For about five minutes, we heard this prattle continue. She followed him from room to room to instruct the boy how to properly play with his toys. As if he couldn't figure it out on his own. Shit, he has it figured out -- it's PLAY!
Eventually we heard Lilly say "No push! No Push Lilly!" We knew what happened. Nolan got fed up and gave his sister a shove. Nolan's had a bad case of the pushies for about a year now, and we've been pretty agressive in getting on his ass about doing it, but in this particular moment, the wife and I broke up laughing (keep in mind that the kids are in another room and can't see us). We had this mental image of Nolan pulling one of these:
Not that we'd condone that. But she was being very bossy!
So Lilly came walking into the room we were in, doing her best acting job to look crestfallen. She comes up to momma and says "Nolan hurt feelings." Not only is this undeniably adorable to the point of exploding, but it's also hillarious. Her feelings were hurt because Nolan finally told her to put a sock in it with all the nagging! Now, were his actions appropriate? Of course not, he's only 22 months old for christssakes, he's not going to have a whole lot of in depth analysis of gender based feelings at this point. His attention span tops out at 20 minutes of Dora, he's nowhere near ready to soak in some Oprah-level learnin!

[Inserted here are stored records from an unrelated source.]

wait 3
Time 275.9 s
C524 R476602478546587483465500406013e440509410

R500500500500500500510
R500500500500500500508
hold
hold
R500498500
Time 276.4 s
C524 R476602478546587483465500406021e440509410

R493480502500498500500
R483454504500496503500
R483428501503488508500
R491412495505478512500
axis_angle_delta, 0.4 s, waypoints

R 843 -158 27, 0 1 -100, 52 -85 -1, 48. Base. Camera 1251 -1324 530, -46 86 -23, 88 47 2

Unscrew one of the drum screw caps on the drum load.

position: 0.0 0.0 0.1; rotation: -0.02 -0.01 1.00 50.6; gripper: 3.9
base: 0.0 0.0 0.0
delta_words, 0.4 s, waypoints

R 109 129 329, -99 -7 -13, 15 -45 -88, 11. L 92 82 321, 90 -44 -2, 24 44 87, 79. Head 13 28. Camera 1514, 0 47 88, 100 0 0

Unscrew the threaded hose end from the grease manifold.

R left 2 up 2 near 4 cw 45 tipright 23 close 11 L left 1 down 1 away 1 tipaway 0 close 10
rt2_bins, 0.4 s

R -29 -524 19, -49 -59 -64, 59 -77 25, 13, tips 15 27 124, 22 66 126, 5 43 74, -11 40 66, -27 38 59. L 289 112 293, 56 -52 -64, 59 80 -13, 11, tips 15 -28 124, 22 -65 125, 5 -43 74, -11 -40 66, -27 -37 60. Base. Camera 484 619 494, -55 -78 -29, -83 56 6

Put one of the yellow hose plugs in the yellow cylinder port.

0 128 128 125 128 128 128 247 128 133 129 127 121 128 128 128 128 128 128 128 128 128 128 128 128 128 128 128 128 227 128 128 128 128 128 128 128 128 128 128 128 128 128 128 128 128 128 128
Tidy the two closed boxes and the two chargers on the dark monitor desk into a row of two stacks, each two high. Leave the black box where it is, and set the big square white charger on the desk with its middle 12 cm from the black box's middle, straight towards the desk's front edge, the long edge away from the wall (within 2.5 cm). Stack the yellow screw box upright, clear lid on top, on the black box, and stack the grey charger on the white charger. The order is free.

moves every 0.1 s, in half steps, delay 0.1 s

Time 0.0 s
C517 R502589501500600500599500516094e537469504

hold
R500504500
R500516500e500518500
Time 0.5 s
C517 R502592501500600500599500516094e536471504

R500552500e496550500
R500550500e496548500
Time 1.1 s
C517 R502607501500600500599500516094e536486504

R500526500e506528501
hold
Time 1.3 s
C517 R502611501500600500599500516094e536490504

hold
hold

When Nolan came back into the room, we asked him if he'd like to have another sister. I swear to god his response was this: He held up one finger and said "ONE!"
At the end of it we learned that we have a little boy and a little girl. And they act like it.
(not the best picture of Nolan, but it matches the other one)
As a totally random aside, at the end of the night I taught them how to sing "Rico.....Suave" -- you know -- just for fun.